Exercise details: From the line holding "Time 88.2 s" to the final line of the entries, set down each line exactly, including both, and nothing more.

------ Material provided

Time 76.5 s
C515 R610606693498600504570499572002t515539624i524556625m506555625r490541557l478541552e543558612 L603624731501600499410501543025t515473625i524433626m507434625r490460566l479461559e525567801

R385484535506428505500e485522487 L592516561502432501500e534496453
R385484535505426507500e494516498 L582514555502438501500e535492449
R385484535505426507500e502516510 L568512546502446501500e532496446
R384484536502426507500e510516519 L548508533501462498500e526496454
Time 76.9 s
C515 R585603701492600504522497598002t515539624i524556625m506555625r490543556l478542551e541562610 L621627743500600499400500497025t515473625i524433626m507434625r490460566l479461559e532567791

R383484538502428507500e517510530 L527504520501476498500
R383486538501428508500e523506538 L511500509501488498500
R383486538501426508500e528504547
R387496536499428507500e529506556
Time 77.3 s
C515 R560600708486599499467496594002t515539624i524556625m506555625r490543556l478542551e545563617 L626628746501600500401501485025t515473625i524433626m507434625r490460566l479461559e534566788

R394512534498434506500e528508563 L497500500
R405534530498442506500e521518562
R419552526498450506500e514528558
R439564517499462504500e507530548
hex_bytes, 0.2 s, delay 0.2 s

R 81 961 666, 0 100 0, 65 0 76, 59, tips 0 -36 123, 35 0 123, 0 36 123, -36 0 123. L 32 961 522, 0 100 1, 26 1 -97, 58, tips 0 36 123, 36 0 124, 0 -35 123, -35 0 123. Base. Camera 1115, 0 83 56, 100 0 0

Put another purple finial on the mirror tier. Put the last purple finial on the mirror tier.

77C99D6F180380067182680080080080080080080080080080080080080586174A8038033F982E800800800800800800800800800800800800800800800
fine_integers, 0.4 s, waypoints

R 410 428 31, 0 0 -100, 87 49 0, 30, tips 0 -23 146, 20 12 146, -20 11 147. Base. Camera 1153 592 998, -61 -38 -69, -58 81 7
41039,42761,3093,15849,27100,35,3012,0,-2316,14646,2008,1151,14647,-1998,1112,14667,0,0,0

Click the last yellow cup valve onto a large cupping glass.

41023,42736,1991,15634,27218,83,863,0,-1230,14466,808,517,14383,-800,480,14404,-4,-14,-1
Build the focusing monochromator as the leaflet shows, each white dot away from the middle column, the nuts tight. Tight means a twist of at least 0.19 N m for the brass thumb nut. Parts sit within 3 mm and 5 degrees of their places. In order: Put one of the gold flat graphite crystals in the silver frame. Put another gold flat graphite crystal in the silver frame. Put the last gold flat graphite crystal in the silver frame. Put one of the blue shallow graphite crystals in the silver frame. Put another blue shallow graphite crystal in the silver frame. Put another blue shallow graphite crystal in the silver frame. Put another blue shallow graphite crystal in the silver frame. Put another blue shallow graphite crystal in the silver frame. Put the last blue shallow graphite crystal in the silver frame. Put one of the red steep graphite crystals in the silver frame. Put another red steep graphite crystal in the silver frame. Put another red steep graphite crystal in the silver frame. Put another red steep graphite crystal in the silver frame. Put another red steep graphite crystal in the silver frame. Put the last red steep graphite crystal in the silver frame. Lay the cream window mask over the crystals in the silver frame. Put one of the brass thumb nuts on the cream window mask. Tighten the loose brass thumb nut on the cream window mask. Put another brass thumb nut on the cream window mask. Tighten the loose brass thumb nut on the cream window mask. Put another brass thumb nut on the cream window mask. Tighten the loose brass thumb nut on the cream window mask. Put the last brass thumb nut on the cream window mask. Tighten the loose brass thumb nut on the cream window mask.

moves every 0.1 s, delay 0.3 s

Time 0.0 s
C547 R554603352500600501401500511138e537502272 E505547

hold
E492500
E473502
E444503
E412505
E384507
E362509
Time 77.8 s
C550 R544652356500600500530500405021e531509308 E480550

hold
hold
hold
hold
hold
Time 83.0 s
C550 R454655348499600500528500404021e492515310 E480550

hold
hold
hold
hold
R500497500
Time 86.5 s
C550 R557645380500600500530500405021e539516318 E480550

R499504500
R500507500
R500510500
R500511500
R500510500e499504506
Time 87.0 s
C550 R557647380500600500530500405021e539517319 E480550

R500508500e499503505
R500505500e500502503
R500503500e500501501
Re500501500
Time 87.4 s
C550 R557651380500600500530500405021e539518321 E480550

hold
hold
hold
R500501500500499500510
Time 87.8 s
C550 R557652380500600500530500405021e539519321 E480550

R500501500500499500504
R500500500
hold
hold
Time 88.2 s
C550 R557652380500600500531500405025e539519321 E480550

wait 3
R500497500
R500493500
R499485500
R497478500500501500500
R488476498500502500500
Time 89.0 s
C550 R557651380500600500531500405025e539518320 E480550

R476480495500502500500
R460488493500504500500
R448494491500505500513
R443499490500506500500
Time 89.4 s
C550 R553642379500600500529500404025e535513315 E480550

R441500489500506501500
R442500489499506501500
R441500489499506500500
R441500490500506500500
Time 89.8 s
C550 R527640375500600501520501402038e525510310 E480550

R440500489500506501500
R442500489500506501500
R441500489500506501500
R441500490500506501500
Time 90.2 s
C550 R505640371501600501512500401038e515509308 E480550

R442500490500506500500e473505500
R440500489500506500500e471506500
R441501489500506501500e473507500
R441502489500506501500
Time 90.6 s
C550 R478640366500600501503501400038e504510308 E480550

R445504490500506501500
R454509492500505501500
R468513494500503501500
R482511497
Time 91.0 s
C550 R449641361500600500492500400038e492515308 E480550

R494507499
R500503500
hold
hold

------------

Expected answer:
Time 88.2 s
C550 R557652380500600500531500405025e539519321 E480550

wait 3
R500497500
R500493500
R499485500
R497478500500501500500
R488476498500502500500
Time 89.0 s
C550 R557651380500600500531500405025e539518320 E480550

R476480495500502500500
R460488493500504500500
R448494491500505500513
R443499490500506500500
Time 89.4 s
C550 R553642379500600500529500404025e535513315 E480550

R441500489500506501500
R442500489499506501500
R441500489499506500500
R441500490500506500500
Time 89.8 s
C550 R527640375500600501520501402038e525510310 E480550

R440500489500506501500
R442500489500506501500
R441500489500506501500
R441500490500506501500
Time 90.2 s
C550 R505640371501600501512500401038e515509308 E480550

R442500490500506500500e473505500
R440500489500506500500e471506500
R441501489500506501500e473507500
R441502489500506501500
Time 90.6 s
C550 R478640366500600501503501400038e504510308 E480550

R445504490500506501500
R454509492500505501500
R468513494500503501500
R482511497
Time 91.0 s
C550 R449641361500600500492500400038e492515308 E480550

R494507499
R500503500
hold
hold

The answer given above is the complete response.